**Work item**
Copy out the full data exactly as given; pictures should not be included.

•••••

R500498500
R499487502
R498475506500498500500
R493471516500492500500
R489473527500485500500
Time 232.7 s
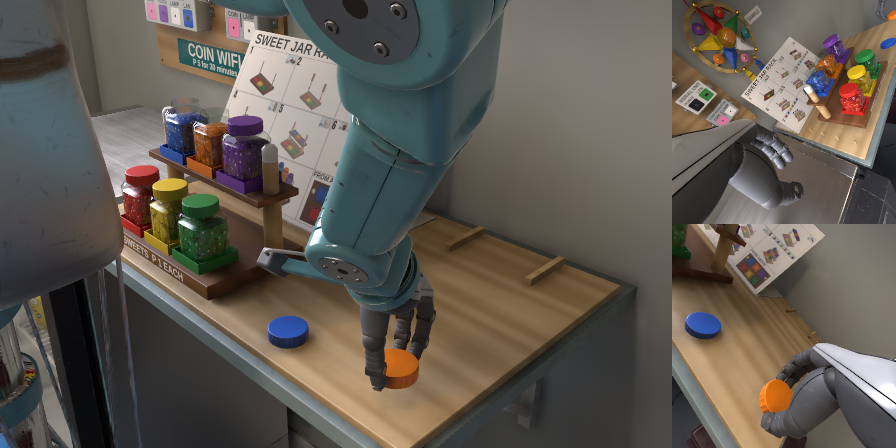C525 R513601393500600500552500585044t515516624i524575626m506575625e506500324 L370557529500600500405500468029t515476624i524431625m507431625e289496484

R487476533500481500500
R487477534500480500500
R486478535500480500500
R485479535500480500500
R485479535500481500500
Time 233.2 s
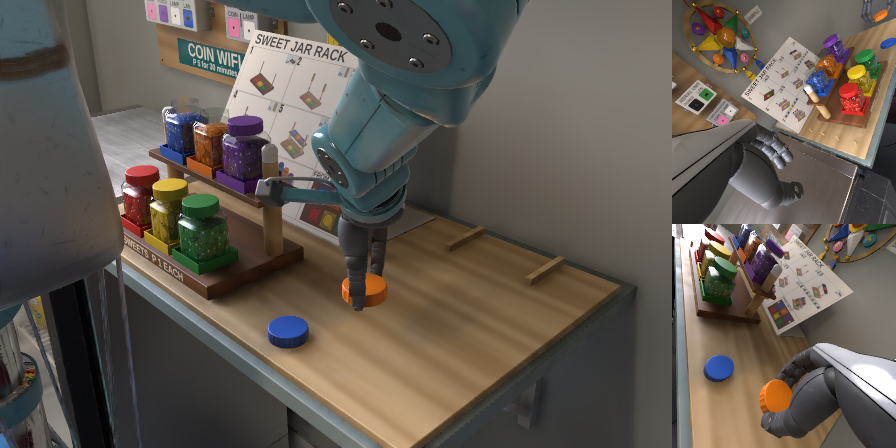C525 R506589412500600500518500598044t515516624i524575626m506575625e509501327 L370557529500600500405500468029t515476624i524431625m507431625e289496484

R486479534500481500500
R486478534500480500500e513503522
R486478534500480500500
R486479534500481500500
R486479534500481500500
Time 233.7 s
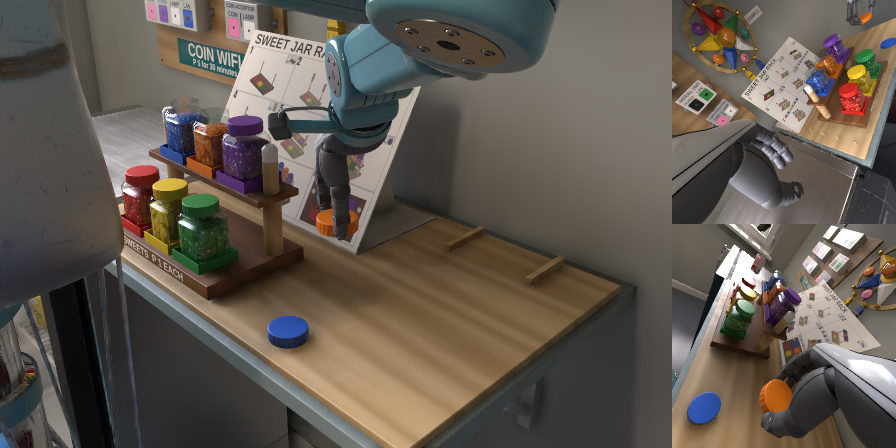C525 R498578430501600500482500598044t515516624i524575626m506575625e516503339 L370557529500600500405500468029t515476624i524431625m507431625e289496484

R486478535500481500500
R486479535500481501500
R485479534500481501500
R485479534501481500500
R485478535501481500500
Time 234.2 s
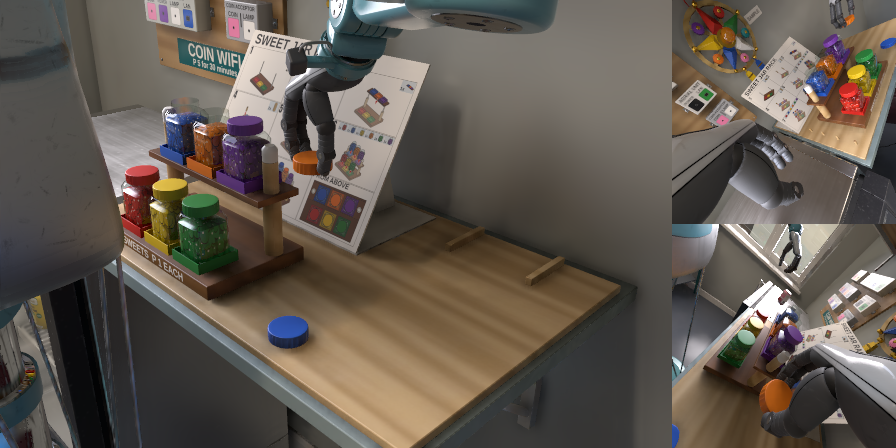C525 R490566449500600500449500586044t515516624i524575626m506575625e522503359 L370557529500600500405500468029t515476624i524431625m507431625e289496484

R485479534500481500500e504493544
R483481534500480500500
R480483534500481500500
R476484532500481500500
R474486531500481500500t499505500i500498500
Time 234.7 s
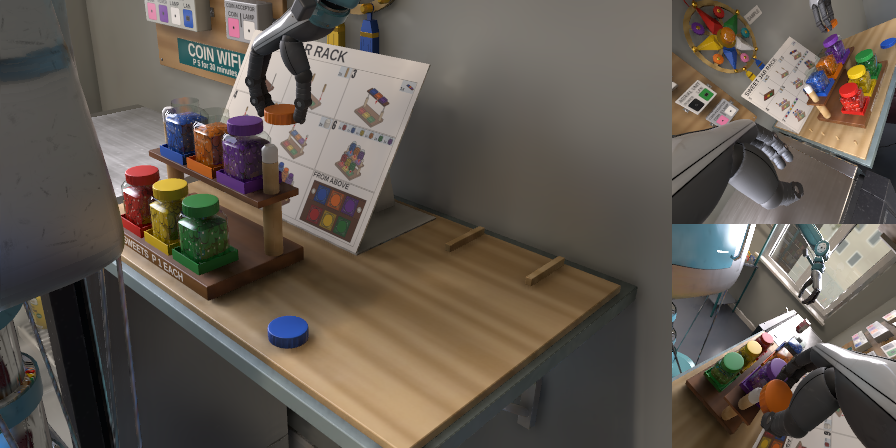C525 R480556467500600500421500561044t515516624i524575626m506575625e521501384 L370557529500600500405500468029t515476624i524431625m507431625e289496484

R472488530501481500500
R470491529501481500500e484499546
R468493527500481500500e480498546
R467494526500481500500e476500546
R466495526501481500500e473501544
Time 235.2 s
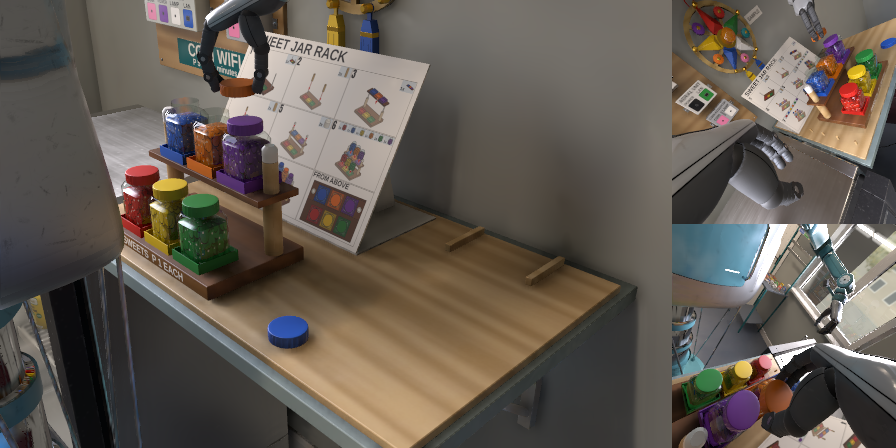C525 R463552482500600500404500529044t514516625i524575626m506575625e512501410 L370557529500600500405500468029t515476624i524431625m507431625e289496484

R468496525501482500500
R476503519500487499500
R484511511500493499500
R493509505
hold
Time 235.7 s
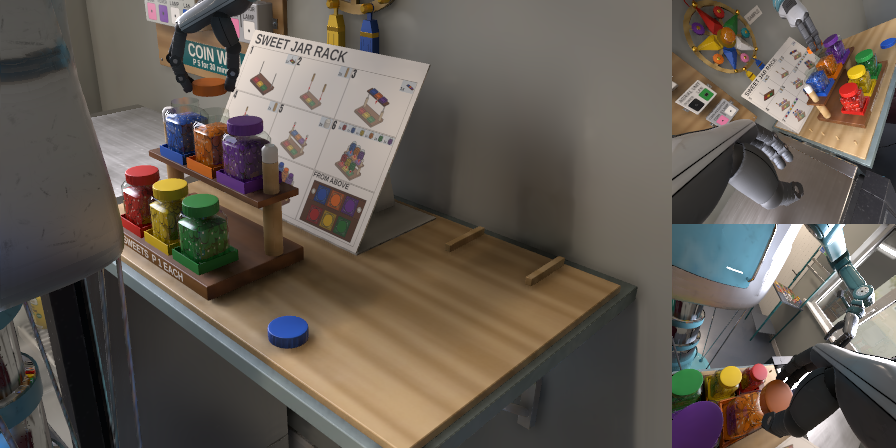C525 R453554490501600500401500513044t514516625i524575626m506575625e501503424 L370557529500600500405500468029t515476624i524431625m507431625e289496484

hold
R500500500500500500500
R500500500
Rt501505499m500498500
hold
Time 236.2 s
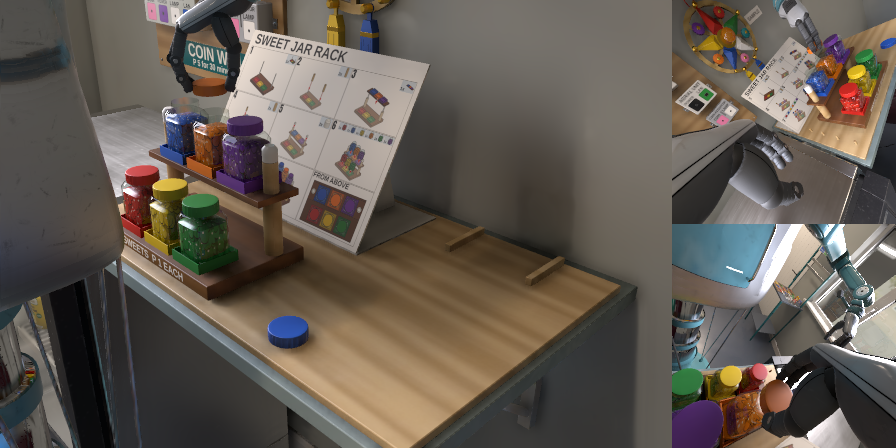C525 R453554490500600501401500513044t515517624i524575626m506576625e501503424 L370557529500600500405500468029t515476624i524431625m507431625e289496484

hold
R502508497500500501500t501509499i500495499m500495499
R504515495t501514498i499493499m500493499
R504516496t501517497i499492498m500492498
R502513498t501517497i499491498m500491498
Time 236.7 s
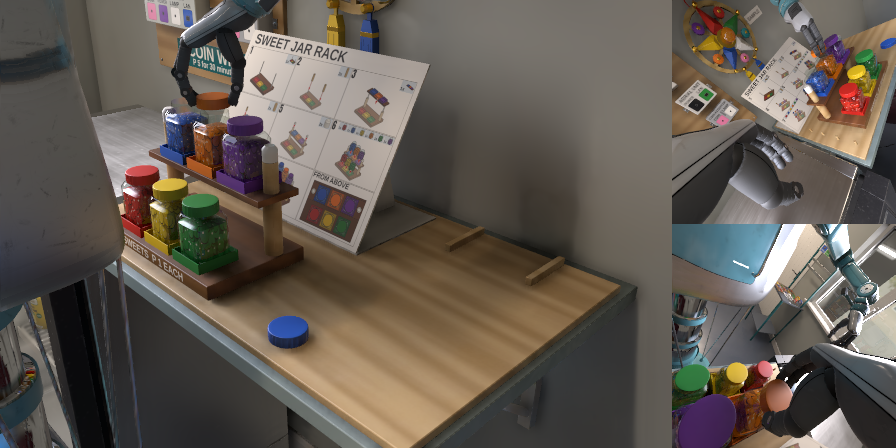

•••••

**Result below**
R500498500
R499487502
R498475506500498500500
R493471516500492500500
R489473527500485500500
Time 232.7 s
C525 R513601393500600500552500585044t515516624i524575626m506575625e506500324 L370557529500600500405500468029t515476624i524431625m507431625e289496484

R487476533500481500500
R487477534500480500500
R486478535500480500500
R485479535500480500500
R485479535500481500500
Time 233.2 s
C525 R506589412500600500518500598044t515516624i524575626m506575625e509501327 L370557529500600500405500468029t515476624i524431625m507431625e289496484

R486479534500481500500
R486478534500480500500e513503522
R486478534500480500500
R486479534500481500500
R486479534500481500500
Time 233.7 s
C525 R498578430501600500482500598044t515516624i524575626m506575625e516503339 L370557529500600500405500468029t515476624i524431625m507431625e289496484

R486478535500481500500
R486479535500481501500
R485479534500481501500
R485479534501481500500
R485478535501481500500
Time 234.2 s
C525 R490566449500600500449500586044t515516624i524575626m506575625e522503359 L370557529500600500405500468029t515476624i524431625m507431625e289496484

R485479534500481500500e504493544
R483481534500480500500
R480483534500481500500
R476484532500481500500
R474486531500481500500t499505500i500498500
Time 234.7 s
C525 R480556467500600500421500561044t515516624i524575626m506575625e521501384 L370557529500600500405500468029t515476624i524431625m507431625e289496484

R472488530501481500500
R470491529501481500500e484499546
R468493527500481500500e480498546
R467494526500481500500e476500546
R466495526501481500500e473501544
Time 235.2 s
C525 R463552482500600500404500529044t514516625i524575626m506575625e512501410 L370557529500600500405500468029t515476624i524431625m507431625e289496484

R468496525501482500500
R476503519500487499500
R484511511500493499500
R493509505
hold
Time 235.7 s
C525 R453554490501600500401500513044t514516625i524575626m506575625e501503424 L370557529500600500405500468029t515476624i524431625m507431625e289496484

hold
R500500500500500500500
R500500500
Rt501505499m500498500
hold
Time 236.2 s
C525 R453554490500600501401500513044t515517624i524575626m506576625e501503424 L370557529500600500405500468029t515476624i524431625m507431625e289496484

hold
R502508497500500501500t501509499i500495499m500495499
R504515495t501514498i499493499m500493499
R504516496t501517497i499492498m500492498
R502513498t501517497i499491498m500491498
Time 236.7 s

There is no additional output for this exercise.